Conscientes y temerosos de un incremento exponencial de los abstencionistas en las próximas municipales de Barcelona, los ideólogos de Junts per Catalunya se han apresurado a sacar a Xavier Trias del asilo para intentar matar a Colau a la desesperada. Manoseando por enésima el manual victimario, los convergentes de Junts pretenden apelar de nuevo a la falacia de la restitución con la que el president Puigdemont consiguió engañar al electorado catalán vendiendo la promesa de un retorno al territorio que todavía esperamos con ganas; sin la acción de las cloacas estatales toleradas (y utilizadas) por Colau, vienen a decir, Trias todavía sería el alcalde legítimo de Barcelona. Por otra parte, los mismos cráneos privilegiados han considerado que, si Ernest Maragall es la alternativa a Ada, Trias sólo podrá competir con Esquerra doblando la apuesta por la gerontocracia y una supuesta pericia municipal.
Pero debido a su antigua y persistente ignorancia de la política barcelonesa, tanto convergentes como republicanos todavía no han entendido que el problema de Barcelona no radica en su actual alcaldesa, sino en la rigidez de una estructura de poder creada por los socialistas (de hecho, ideada por un tal Ernest Maragall) con el objetivo de convertir la ciudad en una capital de provincias española, subsidiaria de la megalópolis madrileña, y agitada únicamente por las efemérides y los festivalitos de turno. En Catalunya prestamos poca atención a la política cultural (es normal, cuesta de encontrar), pero resulta muy notorio comprobar cómo ni Trias ni Colau se atrevieron nunca a echar a las élites socialistas que han determinado la vida intelectual barcelonesa, una casta que no hace ruido pero dicta el pulso de la ciudad en todos los ámbitos y que los convergentes se tragaron con una gran cobardía.

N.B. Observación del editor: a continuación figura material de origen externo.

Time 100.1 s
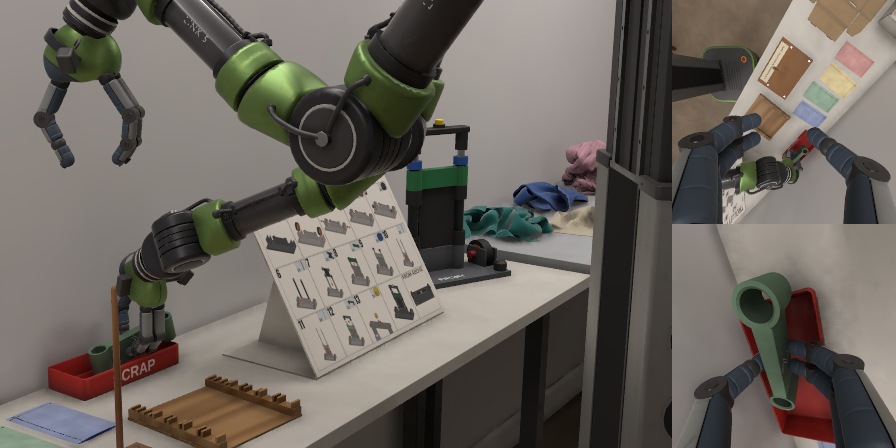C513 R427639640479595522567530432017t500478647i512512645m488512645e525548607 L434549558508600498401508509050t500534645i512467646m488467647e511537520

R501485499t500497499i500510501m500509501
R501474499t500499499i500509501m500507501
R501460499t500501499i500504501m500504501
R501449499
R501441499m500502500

El retorno de Trias insiste en el error de desvincular Barcelona de la lucha por la emancipación nacional y sólo pretende devolvernos a las dinámicas anteriores al 1-O
Con su genio y tozudez, Pasqual Maragall mantuvo la ilusión de una Barcelona capital del Mediterráneo como alternativa al folclore pujolista. Esta es una visión caduca, y no porque Barcelona ya interese menos como hipotética sede de congresos y jaranas, sino porque la supervivencia cultural de la ciudad se tiene que vincular inexorablemente a su condición de capital de estado. Es esta la clave de todo, y resulta notorio que Ernest y Xavier siempre hayan pasado de puntillas por el tema. Los convergentes, en definitiva, todavía no han digerido el hecho de que Trias perdiera las elecciones justamente porque subsumió la libertad de Barcelona (a saber, la independencia de Catalunya) a la política social y se disfrazara ridículamente de apologeta de los pobres. Todavía no han entendido, en definitiva, que si quieren jugar al juego de Colau, Ada se los comerá mientras se ejercita en el baile multisexual.

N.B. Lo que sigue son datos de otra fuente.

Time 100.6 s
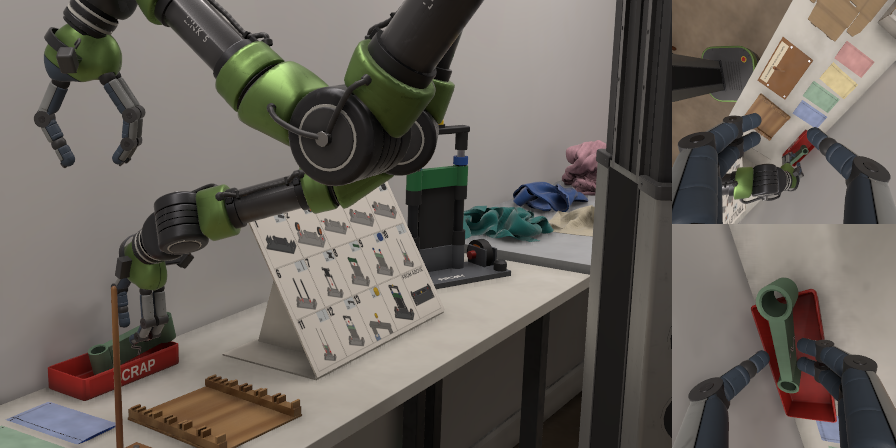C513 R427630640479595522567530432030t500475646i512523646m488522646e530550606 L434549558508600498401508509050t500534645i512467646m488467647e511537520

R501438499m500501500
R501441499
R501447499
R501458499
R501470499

El retorno de Trias insiste en el error de desvincular Barcelona de la lucha por la emancipación nacional y sólo pretende devolvernos a las dinámicas anteriores al 1-O. Históricamente, Barcelona siempre se ha hecho fuerte asumiendo sus conflictos (la ocupación política, la voluntad de extinción de la cultura nacional); Trias querría ser una goma de borrar de la pulsión contestataria de la ciudad para convertirla en un lugar artificialmente pacífico donde un grupo de críos que se ejercitan en la ética del business friendly hagan cuatro duros y no toquen mucho las narices. Si algo explica todavía el triunfo de Colau contra Trias es que el socialismo (o la degeneración paupérrima del PSC encarnada en los comuns) siempre acabará ganando la lucha por la pobreza y la claudicación ante Madrid. Si tú quieres una Barcelona donde la libertad se equipare a los derechos de los más desdichados, Colau te superará siempre.

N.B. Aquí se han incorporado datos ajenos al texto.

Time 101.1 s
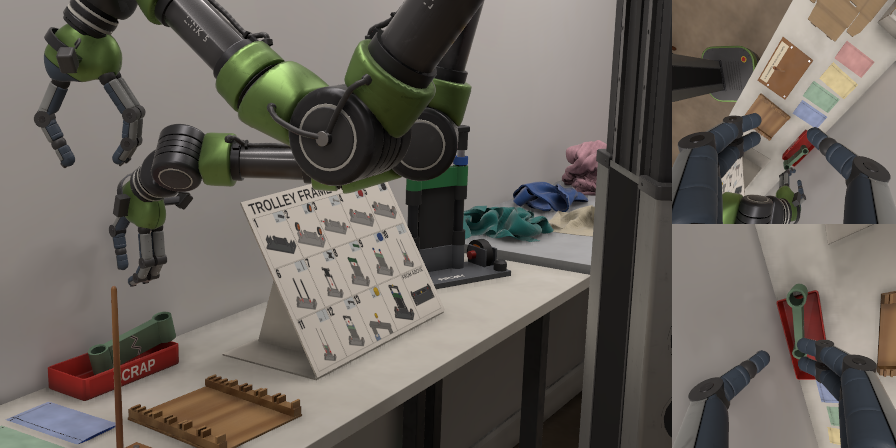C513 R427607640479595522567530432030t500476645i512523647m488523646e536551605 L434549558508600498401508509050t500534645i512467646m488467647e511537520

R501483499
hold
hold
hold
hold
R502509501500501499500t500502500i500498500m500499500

Afortunadamente, cada día hay más ciudadanos que no compran la ilusión de volver atrás como si los hechos de 2017 no estuvieran todavía candentes y ni los propios convergentes te pueden vender la supuesta concordia de un presente autonomista sin que se les escapen las ganas de volver a hacer caja. En resumidas cuentas, la presencia artificiosa de Trias en el presente político del país todavía hace más reluciente la necesidad de una gran abstención en las próximas elecciones; sólo huyendo de esta arcadia artificial podremos cubrir con cemento las bases de un futuro con una mínima esperanza. Están haciendo todo eso porque tienen miedo de que no los votes. Es el chantaje de siempre. Ya sabes, pues, lo que hay que hacer.